Büdnis 90/Die Grünen wollen den Neubau von Kohlekraftwerken verhindern. Sie fordern in einem Gesetzesantrag an den Deutschen Budestag den sogenannten elektrischen Mindeswirkungsgrad auf 58 Prozent festzulegen. Damit könnten nur noch moderne Gas- und Dampf-Kraftwerke mit einem CO2-Ausstoß von 365 Gramm je Kilowattstunde Strom gebaut werden.

Der Wirkungsgrad entsprechender Braun- und Steinkohlekraftwerke beträgt derzeit maximal 43 bzw. 46 Prozent. Auf einer Sitzung des CGBCE-Hauptvorstandes wurde diese Haltung verurteilt. Nur vordergründig gehe es der Partei der Grünen darum, weitere Emissionen im Kraftwerkssektor einzusparen.

Deutliche Erfolge verspricht hierbei innerhalb des nächsten Jahrzehnts beispielsweise die sogenannte CCS-Technologie oder das auch Sequestrierung genannte Verfahren, bei der das CO2, das bei der Stromerzeugung entsteht, herausgefiltert und unterirdisch gelagert wird.

Die umweltschädlichen Effekte des weltweit steigenden Energiebedarfs können nach Auffassung des Weltklimrates (IPCC) für längere Zeit bei den vorhandenen Speicherkapazitäten durch die CCS-Technik neutralisiert werden.

Die CGBCE fordert diesbezüglich Bundesregierung und Parlament auf, CCS zu unterstützen, indem es ermöglicht wird, die Technologie weiter voranzutreiben. Es gehe eben nicht darum, wie Umweltverbände befürchten, Investitionen in CCS als Vorwand zu benutzen, den Ausbau energiesparender Technologien und erneuerbarer Energien zu vernachlässigen, der aber auf jeden Fall seine Zeit braucht.

Die Gewerkschaft ist überzeugt, dass Bündnis 90/Die Grünen in erster Linie nur ihrem Ziel schneller näher kommen wollen, das fossile Zeitalter hinter sich zu lassen.
Diese dogmatische Betrachtung schadet dem Industriestandort Deutschland. Bleibt es bei dem politisch gewollten Atomausstieg, gibt es hierzulande bis 2020 einen riesigen Ersatzbedarf an neuen Kraftwerkskapazitäten von bis zu 45000 Megawatt (MW).
Auf Steinkohlekraftwerke dann zu verzichten, die derzeit ohnehin die Grundlast des Strombedarfs im Lande absichern, wäre schon im Hinblick auf die bis vor kurzem rasanten Anstiege der Rohöl- und Erdgaspreise bzw. der zeitlich begrenzten Verfügbarkeit dieser Energieträger unverantwortlich.
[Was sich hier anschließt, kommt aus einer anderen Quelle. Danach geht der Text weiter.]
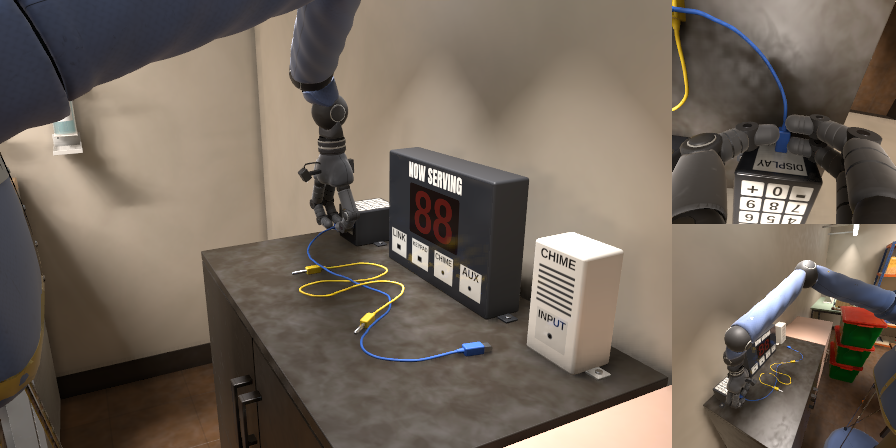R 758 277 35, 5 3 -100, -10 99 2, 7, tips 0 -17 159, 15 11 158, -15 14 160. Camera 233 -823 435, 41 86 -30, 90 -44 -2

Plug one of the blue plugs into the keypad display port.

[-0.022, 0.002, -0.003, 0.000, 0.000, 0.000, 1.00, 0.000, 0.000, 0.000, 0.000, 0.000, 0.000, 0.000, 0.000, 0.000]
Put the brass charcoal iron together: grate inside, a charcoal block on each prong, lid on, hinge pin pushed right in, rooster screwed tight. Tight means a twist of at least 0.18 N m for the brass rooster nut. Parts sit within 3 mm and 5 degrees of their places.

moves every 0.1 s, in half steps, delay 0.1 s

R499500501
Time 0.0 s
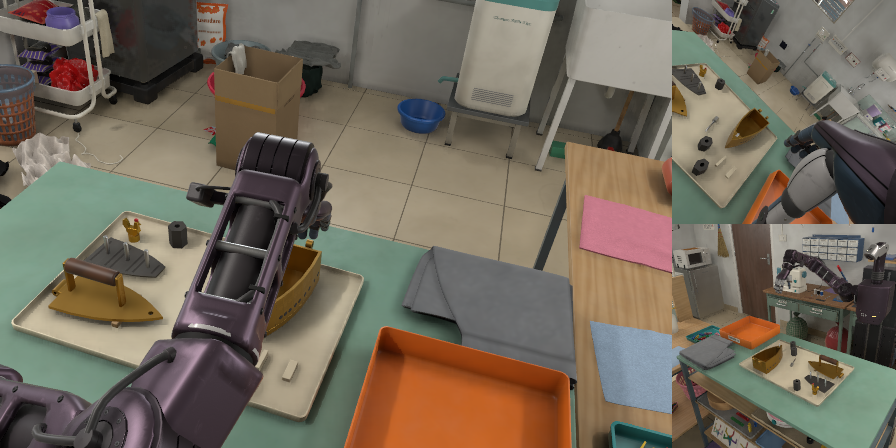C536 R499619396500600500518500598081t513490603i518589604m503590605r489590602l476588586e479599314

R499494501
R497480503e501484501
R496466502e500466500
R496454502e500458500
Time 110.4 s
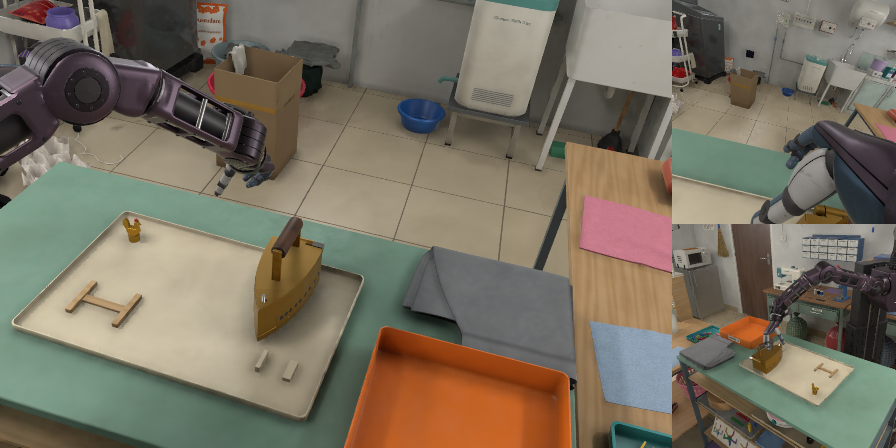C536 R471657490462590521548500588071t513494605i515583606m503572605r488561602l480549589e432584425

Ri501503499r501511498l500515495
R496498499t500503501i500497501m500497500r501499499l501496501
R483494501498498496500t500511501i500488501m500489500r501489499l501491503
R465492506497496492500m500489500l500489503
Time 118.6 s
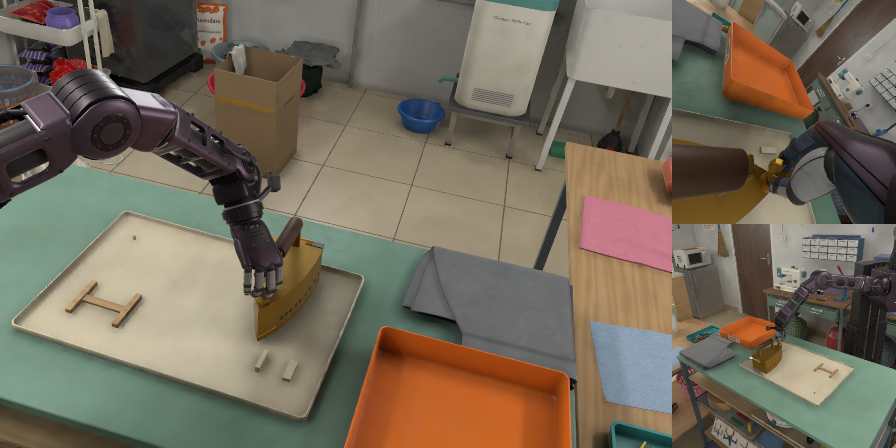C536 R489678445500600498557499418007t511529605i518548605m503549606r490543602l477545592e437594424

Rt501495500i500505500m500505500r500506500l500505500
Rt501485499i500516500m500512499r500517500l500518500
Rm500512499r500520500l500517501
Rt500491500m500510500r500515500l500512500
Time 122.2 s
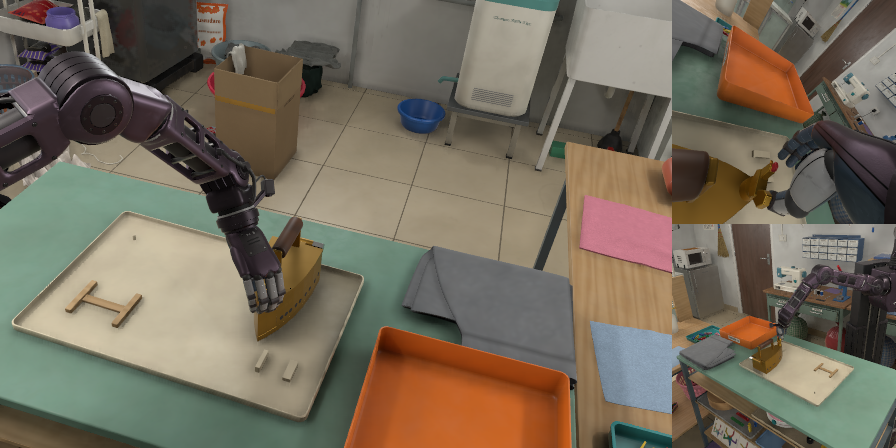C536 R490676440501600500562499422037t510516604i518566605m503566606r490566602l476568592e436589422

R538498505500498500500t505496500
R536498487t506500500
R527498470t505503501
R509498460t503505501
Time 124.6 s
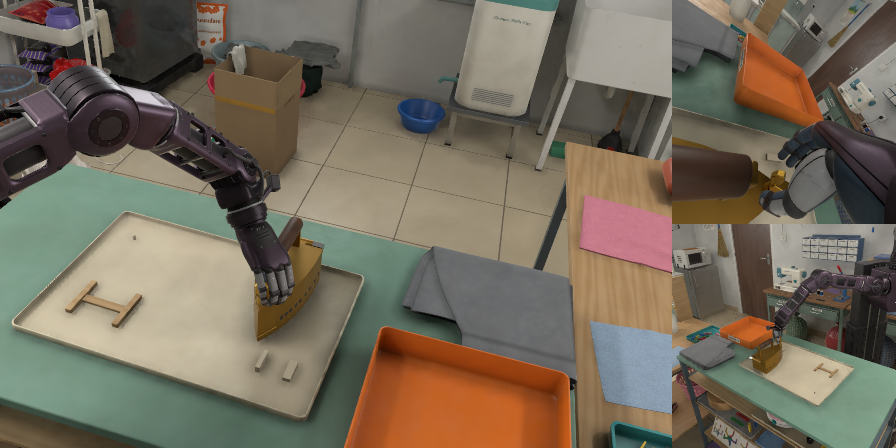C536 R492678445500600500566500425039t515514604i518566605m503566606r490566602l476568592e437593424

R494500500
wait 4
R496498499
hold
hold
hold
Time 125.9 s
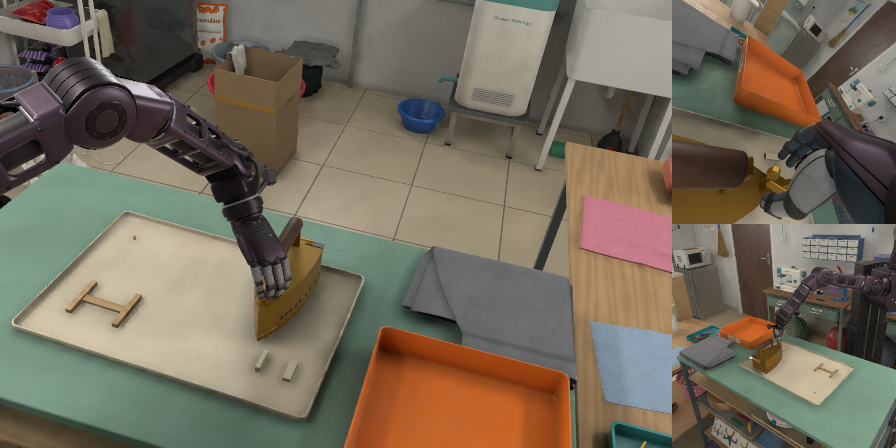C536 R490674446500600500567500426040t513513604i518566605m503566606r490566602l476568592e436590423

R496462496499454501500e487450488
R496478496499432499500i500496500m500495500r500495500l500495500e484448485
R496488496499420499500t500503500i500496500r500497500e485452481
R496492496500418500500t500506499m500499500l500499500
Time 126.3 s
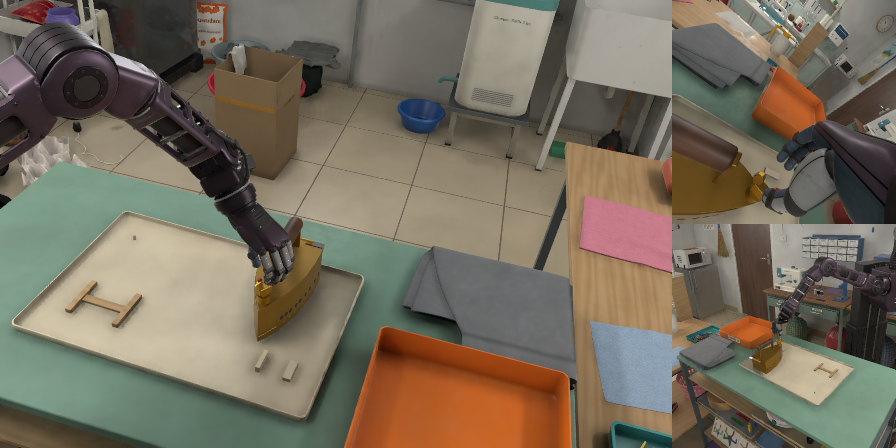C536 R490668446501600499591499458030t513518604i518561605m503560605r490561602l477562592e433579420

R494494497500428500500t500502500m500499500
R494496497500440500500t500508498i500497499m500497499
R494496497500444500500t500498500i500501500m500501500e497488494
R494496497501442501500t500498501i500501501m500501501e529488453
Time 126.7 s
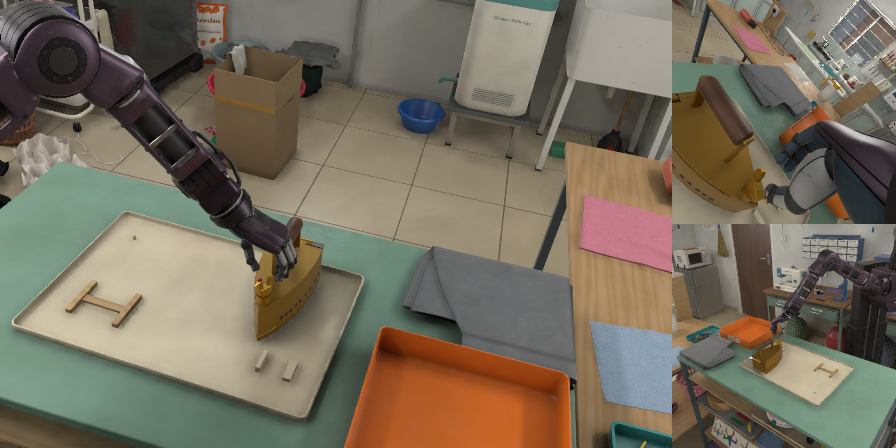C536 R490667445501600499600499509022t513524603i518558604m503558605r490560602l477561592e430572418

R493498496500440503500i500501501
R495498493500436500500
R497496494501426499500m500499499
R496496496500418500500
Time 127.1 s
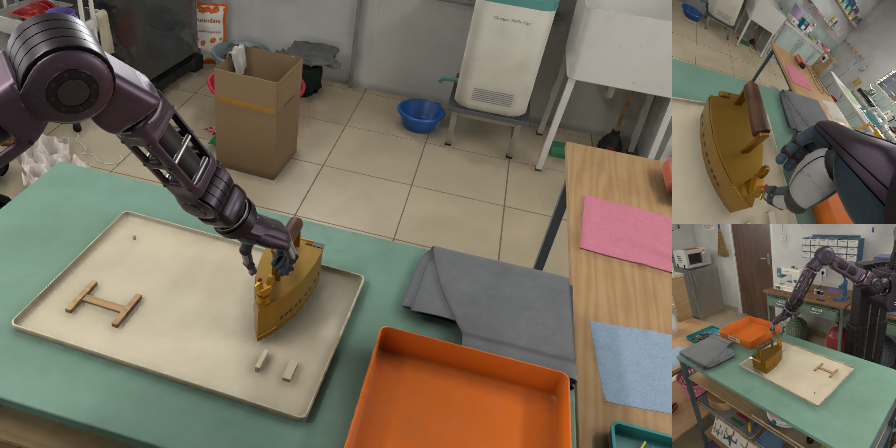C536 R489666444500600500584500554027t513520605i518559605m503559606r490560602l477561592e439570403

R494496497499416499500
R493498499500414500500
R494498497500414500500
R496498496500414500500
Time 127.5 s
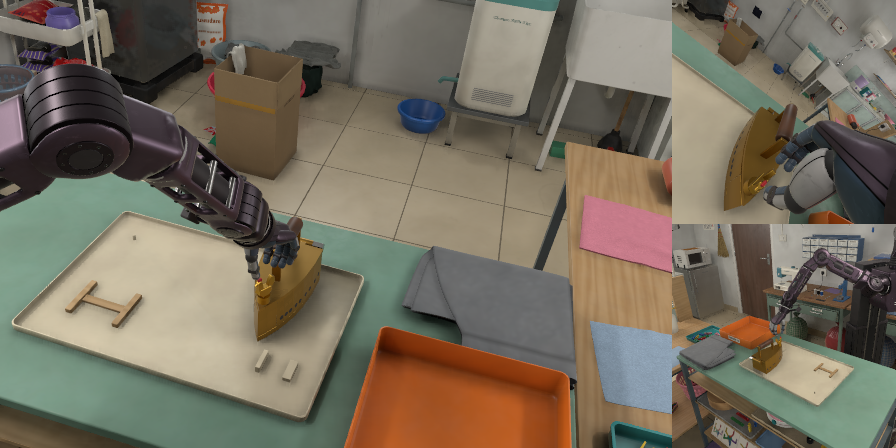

Es gibt damit auch bezüglich der immensen Steigerung der weltweiten Kohlenachfrage um insgesamt 44 Prozent bis 2030, wie die Internationale Energieagentur voraussagt, und wegen des wahrscheinlich nur moderaten Preisanstiegs der Kraftwerkskohle eine gute Möglichkeit, saubere und effiziente Kohletechnologie zu entwickeln. Wenn dies in Deutschland demonstriert werden kann, wird es weltweit zur Verringerung der Umweltbelastungen durch den steigenden Energiebedarf beitragen.

Politisch betrachtet muß es nach Gewerkschaftsansicht darum gehen, sich Optionen für eine sichere, preiswerte und umweltverträgliche Energiegewinnung zu schaffen bzw. zu erhalten und nicht darum, Entwicklungsmöglichkeiten im Keime zu ersticken.